Are we truly hearing our trainees, or helping them make sense of what they hear?
In SEND, confidence and the quiet power of mentoring in Initial Teacher Training, the importance of listening to the voices of trainees and Early Career Teachers (ECTs) was explored. The question was a simple one: are they being heard? My Masters research suggests that, in many cases, the answer is “yes”, but with an important caveat. Being heard is not the same as being understood, and it is certainly not the same as shaping practice. This is where the role of the mentor can evolve, from listener to sense maker.
Listening is not enough
Across the study, mentees consistently described the value of mentors who were approachable, empathetic and willing to listen. They spoke positively about relationships where they felt safe to share concerns, reflect honestly and ask questions. In many cases, mentoring was rated as effective or highly effective in meeting their needs.
However, when exploring the substance of mentoring conversations, a more complex picture emerged. Mentors often set the agenda. They frequently dominated the dialogue, sometimes speaking for the majority of the session. Even in relationships where trust was strong, the mentee’s voice would remain present, but not always influential.

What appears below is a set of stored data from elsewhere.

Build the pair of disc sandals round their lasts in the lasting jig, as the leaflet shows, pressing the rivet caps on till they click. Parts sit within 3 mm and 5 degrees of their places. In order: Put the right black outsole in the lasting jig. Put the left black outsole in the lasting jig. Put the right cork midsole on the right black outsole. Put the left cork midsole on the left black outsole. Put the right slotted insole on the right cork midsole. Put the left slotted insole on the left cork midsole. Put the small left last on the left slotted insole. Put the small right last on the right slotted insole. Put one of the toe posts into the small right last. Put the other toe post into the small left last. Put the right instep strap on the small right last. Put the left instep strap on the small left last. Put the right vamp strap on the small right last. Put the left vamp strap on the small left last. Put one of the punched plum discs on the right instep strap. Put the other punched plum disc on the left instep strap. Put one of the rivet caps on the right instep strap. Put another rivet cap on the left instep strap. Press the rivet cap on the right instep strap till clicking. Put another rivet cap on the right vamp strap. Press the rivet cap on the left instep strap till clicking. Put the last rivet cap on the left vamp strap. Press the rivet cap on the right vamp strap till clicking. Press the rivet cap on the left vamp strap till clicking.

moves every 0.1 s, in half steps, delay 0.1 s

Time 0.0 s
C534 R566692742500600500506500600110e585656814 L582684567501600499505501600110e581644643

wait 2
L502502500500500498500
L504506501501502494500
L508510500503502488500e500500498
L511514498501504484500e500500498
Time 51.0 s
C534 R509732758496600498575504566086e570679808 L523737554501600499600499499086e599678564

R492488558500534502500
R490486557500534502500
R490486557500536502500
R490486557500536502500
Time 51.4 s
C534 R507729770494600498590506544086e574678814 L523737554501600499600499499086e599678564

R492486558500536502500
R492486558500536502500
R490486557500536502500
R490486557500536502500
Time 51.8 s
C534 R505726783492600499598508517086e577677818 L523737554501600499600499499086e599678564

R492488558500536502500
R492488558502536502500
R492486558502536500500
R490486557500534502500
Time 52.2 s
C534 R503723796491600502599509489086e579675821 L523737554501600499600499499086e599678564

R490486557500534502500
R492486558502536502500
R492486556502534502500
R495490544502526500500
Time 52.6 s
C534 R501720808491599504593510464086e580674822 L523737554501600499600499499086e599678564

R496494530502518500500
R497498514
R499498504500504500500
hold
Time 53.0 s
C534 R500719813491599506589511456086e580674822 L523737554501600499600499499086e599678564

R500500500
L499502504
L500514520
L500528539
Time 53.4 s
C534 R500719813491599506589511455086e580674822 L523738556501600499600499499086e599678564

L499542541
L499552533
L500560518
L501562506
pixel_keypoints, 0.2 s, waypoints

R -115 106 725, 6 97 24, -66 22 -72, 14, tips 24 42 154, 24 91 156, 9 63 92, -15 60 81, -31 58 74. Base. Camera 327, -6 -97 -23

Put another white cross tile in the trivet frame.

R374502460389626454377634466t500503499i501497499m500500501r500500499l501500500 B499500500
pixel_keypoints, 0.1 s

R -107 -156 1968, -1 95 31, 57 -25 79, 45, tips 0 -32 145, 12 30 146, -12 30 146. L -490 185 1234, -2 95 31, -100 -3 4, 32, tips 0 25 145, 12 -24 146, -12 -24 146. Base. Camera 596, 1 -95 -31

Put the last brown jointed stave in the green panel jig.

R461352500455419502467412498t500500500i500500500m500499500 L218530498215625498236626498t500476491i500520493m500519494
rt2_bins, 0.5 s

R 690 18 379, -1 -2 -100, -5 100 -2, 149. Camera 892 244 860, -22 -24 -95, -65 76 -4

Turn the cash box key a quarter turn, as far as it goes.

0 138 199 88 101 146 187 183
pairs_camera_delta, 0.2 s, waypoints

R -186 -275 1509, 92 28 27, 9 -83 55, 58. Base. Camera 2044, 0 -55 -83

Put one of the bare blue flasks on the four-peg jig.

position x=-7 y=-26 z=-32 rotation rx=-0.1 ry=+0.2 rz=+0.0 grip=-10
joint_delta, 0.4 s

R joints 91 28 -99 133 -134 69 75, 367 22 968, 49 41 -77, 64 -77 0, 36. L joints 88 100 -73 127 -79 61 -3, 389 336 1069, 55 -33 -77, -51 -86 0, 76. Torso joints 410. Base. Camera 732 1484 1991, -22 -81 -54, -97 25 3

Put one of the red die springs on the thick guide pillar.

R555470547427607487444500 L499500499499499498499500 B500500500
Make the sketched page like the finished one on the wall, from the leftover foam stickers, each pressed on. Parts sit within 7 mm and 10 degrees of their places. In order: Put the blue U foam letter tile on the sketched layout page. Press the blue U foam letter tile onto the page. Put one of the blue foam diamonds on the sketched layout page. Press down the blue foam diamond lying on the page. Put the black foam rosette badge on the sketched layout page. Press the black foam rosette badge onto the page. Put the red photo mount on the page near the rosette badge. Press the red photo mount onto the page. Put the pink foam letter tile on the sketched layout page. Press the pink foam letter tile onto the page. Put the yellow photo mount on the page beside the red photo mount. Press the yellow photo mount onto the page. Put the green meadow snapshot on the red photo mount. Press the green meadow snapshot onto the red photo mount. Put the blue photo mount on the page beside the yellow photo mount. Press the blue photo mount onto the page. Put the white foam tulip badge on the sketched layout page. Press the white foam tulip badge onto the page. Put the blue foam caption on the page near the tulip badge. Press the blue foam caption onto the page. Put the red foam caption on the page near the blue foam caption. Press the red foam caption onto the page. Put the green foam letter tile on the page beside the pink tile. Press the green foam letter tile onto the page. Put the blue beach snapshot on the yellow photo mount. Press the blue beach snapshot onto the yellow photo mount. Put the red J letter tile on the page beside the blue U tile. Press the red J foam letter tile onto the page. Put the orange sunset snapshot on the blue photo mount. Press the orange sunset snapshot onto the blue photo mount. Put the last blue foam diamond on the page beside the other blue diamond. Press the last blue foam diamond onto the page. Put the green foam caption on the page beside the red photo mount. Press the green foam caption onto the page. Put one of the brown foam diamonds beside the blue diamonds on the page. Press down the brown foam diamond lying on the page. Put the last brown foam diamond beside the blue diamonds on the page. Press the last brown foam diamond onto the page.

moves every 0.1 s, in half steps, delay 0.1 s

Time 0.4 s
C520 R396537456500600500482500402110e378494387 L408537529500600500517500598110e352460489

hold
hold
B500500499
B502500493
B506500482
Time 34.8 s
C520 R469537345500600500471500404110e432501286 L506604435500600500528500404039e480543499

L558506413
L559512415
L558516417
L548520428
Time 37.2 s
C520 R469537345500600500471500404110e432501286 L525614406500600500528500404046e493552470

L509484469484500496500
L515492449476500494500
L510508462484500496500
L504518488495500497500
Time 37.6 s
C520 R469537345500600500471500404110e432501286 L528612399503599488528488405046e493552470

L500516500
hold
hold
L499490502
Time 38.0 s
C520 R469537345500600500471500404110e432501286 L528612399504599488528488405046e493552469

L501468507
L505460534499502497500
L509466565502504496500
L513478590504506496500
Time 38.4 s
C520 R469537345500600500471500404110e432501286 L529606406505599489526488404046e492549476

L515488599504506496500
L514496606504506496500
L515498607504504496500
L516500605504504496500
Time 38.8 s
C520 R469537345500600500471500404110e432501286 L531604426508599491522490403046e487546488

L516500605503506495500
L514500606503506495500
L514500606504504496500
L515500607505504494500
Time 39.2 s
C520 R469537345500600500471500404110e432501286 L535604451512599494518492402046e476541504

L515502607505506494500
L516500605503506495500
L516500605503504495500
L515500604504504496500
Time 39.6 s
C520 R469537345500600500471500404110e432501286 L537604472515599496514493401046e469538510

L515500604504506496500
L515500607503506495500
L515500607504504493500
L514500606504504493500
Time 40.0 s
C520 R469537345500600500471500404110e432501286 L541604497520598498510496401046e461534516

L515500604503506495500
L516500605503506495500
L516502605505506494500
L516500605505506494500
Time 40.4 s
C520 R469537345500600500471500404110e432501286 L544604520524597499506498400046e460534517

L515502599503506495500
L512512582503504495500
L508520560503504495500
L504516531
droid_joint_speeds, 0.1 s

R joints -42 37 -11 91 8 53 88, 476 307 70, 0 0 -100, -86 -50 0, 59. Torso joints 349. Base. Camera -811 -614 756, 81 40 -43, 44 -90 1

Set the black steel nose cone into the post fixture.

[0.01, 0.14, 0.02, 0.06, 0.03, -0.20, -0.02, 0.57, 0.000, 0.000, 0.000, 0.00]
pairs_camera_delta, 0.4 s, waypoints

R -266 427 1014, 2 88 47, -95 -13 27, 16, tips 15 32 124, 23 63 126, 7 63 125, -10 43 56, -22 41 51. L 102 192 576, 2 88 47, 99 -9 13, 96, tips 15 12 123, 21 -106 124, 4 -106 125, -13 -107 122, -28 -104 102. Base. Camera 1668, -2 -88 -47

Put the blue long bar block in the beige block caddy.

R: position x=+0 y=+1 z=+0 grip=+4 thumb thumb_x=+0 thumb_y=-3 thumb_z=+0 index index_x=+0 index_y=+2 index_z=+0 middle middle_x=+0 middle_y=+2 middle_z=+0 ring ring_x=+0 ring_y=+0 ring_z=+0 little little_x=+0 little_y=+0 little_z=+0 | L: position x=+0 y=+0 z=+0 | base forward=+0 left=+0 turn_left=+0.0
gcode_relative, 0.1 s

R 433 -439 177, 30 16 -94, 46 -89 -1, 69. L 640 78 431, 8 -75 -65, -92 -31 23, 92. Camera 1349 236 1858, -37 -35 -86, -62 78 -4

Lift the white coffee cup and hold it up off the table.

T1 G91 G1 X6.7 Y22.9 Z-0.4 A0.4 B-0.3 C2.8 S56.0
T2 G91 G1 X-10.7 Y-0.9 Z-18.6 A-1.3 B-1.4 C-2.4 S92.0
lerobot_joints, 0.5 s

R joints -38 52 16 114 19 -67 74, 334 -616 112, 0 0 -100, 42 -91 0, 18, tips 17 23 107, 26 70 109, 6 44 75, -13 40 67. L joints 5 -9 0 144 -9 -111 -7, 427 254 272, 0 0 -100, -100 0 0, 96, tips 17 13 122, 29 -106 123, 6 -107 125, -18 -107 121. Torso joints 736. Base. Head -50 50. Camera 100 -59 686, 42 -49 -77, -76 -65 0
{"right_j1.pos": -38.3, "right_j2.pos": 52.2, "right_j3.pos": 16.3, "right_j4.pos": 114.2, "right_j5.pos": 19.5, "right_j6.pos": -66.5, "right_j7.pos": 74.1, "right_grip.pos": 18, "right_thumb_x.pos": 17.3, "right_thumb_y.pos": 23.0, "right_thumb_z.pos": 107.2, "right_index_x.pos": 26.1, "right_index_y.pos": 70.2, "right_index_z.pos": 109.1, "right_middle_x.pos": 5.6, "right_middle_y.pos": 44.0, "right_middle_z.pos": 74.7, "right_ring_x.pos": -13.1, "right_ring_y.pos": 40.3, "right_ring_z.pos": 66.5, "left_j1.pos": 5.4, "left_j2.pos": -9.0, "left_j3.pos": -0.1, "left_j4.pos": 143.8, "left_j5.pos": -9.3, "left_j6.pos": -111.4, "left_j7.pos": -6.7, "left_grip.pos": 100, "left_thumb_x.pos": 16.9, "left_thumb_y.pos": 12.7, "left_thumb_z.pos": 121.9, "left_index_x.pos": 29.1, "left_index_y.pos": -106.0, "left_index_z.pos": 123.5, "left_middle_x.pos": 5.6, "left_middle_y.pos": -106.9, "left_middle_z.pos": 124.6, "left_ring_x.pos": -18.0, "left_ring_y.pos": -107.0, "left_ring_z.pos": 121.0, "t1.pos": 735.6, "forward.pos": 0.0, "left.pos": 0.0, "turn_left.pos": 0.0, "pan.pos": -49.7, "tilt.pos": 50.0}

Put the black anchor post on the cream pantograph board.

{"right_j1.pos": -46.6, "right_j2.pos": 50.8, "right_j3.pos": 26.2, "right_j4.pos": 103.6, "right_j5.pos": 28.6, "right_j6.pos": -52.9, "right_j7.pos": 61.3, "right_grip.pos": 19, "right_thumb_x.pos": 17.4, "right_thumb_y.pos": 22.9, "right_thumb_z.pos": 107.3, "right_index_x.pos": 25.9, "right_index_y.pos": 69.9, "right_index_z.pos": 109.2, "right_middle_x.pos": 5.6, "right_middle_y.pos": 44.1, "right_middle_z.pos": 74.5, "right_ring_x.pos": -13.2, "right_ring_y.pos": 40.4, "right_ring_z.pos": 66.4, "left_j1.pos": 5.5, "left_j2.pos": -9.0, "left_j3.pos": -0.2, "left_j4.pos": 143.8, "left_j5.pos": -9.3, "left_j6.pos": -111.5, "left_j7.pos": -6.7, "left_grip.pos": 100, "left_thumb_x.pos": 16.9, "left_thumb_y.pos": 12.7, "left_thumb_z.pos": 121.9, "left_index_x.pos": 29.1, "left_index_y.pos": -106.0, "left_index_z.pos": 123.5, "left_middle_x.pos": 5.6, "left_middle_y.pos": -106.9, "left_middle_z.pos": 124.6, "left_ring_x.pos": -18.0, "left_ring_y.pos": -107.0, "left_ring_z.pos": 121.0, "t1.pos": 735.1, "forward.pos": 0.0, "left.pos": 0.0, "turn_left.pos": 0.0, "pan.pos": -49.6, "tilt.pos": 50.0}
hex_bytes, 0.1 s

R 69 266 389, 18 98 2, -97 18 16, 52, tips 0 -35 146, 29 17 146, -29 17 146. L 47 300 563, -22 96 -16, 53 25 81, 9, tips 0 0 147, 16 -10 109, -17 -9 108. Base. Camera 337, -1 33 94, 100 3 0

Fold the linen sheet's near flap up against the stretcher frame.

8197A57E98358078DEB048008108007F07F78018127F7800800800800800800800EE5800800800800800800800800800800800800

This highlights a subtle but critical shift we need to make. If mentoring is to be genuinely developmental, the mentee’s voice must do more than exist; it must inform, shape and drive the professional learning process.
The mentor as sense maker
The idea of the mentor as a “sense maker” offers a helpful lens here. Early career teachers operate within a complex environment: competing priorities, implicit expectations, evolving pedagogy, accountability pressures and the unwritten rules of school life. For many, the challenge is not a lack of information, it is too much information without coherence.
This is where the mentor adds value.
A sense making mentor does not simply provide answers. They help the mentee interpret experience, connect theory to practice and navigate ambiguity. They act as a translator between frameworks (such as the ITTECF), school context and the lived reality of the classroom.
This aligns closely with one of the strongest themes to emerge from the research: mentors who “nudged” rather than directed were seen as more effective. They resisted the temptation to solve problems and instead helped mentees make sense of them for themselves.
Clarity as the bridge
At the heart of this process sits the concept of clarity. The Clarity Model developed through the research offers a practical framework for embedding sense making into mentoring:
- Communication: Open, explicit conversations about expectations, needs and purpose
- Listen: Active, intentional listening—not just hearing but seeking to understand
- Agree: Shared understanding of strengths, next steps and priorities
- Read: Connecting discussion to wider thinking and evidence
- Insightful: A solution-focused approach that looks beyond the immediate issue
- Time: Protecting space for preparation, reflection and dialogue
- Your voice: Ensuring the mentee’s perspective drives the process
Clarity is not about simplification, it is about making complexity manageable. Providing the structure through which mentors can help mentees interpret their experiences and act on them with confidence.
The conditions for sense making
The research identified several conditions that enable mentors to operate effectively in this way:
- Time: both the most powerful enabler and the most consistent barrier
- Trust: built through honesty, consistency and relational depth
- Advocacy: mentors acting as champions, helping mentees navigate systems and expectations
- Interpersonal skill: communication, empathy and the ability to manage difficult conversations
- Supervision: the often overlooked need for mentors themselves to be supported and developed
Without these conditions, mentoring risks becoming procedural, potentially focused on compliance rather than growth.
A shift in mindset
To move towards mentoring as sense making, we need a shift in mindset at all levels of the system.
For mentors, it means letting go of control and embracing the uncertainty of dialogue. It means asking more thoughtful questions rather than simply offering answers.
For organisations, it means recognising mentoring as a relational, developmental process, not a task to be completed. Time, training and supervision are not luxuries; they are essential.
For mentees, it means stepping into their role as active participants. The evidence is clear: when mentees take ownership of the conversation: speaking more, questioning more, reflecting more, the impact is significantly greater.
From being heard to being understood
Ultimately, the evolution from “voice” to “sense making” is about depth.
It is not enough for mentees to feel heard. They must feel understood, empowered and able to act. The mentor, in turn, becomes more than a guide or facilitator, they become a partner in thinking.
As one participant in the research reflected, mentoring is about “those stepping stones on the teaching journey.” The role of the mentor as sense maker ensures that those stepping stones are not just placed, but interpreted, navigated and built upon.
In doing so, we move closer to mentoring that truly develops teachers, not just supports them.